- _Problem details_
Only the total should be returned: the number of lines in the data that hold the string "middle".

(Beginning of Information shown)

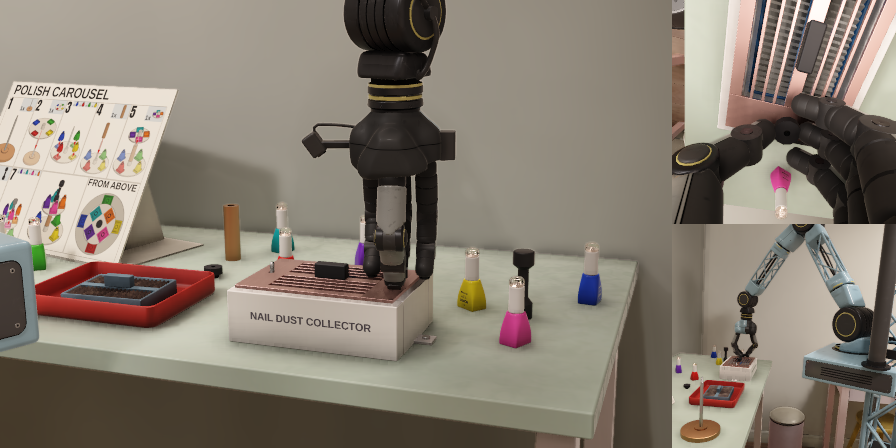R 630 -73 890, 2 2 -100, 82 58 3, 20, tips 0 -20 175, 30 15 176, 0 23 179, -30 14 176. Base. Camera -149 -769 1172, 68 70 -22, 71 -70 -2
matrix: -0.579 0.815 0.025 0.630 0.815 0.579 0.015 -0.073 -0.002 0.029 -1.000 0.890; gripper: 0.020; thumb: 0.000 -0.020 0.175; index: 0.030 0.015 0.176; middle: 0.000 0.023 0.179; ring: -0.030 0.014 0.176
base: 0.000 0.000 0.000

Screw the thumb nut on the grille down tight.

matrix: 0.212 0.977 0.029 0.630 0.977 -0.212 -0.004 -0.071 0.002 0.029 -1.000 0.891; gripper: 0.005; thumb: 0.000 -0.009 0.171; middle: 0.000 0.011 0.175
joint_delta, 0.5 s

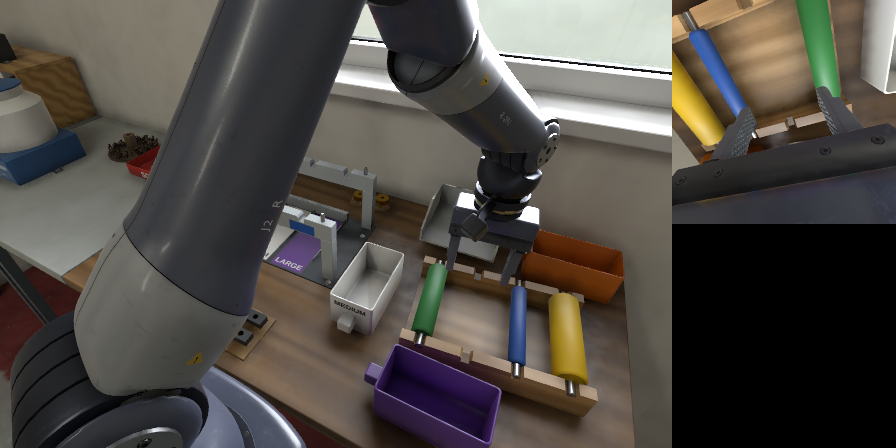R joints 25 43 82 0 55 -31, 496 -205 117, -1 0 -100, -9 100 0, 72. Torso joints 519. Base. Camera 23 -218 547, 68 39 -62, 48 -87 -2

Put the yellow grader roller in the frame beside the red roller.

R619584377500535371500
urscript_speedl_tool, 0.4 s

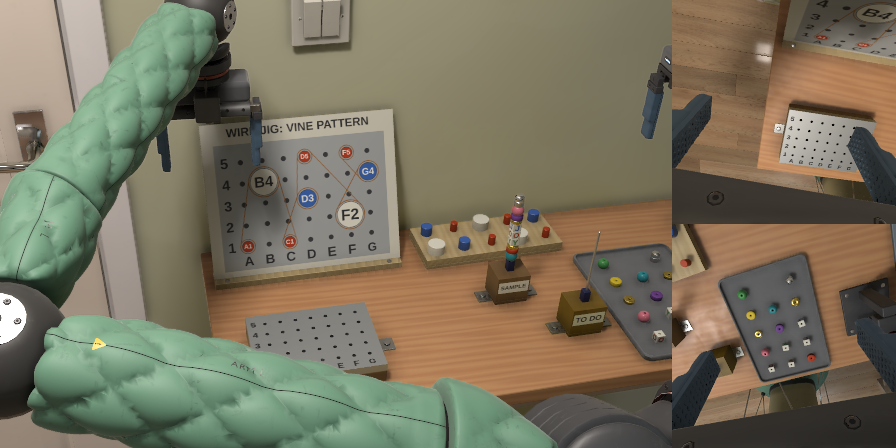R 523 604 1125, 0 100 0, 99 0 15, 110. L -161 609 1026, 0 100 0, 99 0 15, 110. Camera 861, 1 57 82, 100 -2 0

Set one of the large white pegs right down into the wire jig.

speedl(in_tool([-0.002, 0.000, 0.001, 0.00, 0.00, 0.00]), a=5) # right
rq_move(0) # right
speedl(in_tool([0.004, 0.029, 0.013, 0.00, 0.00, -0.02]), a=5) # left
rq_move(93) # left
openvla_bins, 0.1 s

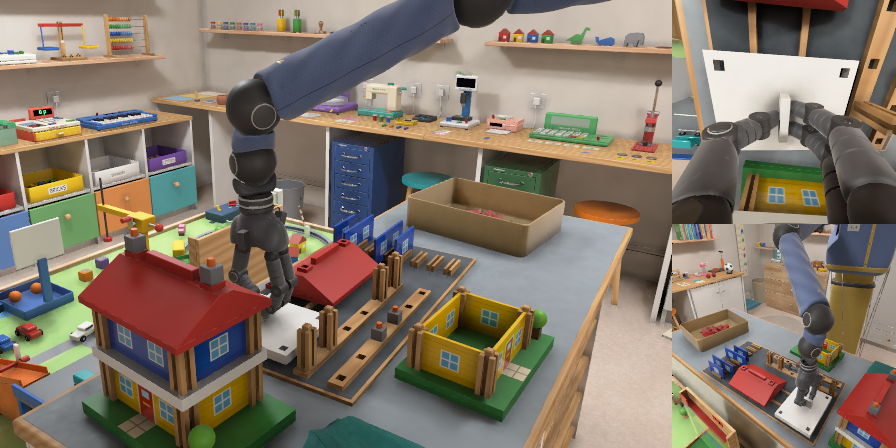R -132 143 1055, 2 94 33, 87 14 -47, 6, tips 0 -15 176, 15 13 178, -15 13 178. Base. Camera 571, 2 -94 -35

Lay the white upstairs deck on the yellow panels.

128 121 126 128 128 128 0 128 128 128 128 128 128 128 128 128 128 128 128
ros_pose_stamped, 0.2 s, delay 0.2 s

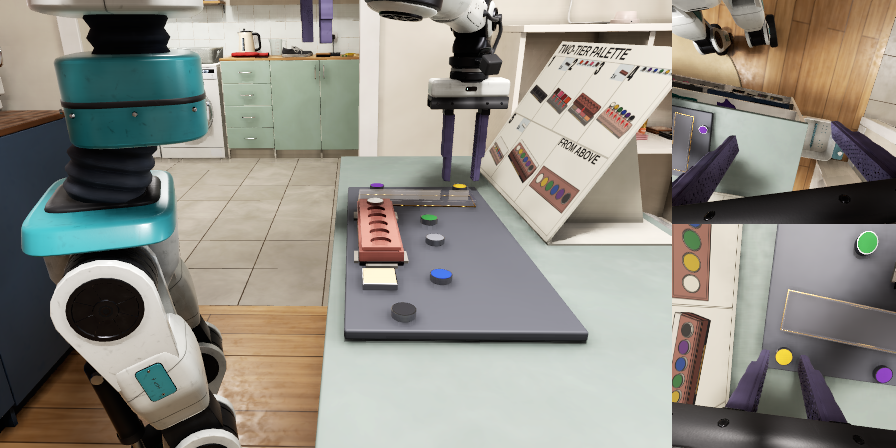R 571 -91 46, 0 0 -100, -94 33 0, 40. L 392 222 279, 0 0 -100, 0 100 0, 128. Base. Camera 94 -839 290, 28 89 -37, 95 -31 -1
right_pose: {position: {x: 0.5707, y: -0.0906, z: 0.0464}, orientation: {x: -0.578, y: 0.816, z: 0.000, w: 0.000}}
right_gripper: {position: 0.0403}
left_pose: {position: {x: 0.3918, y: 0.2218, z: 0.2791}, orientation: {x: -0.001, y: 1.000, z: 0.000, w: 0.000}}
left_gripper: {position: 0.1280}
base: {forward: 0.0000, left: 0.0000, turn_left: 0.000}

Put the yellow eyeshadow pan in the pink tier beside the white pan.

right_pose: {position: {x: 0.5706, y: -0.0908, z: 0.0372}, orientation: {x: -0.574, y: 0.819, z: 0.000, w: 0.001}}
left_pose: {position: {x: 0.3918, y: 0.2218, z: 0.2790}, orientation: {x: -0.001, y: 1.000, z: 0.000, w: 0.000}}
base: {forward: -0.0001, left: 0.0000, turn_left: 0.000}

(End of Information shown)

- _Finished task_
2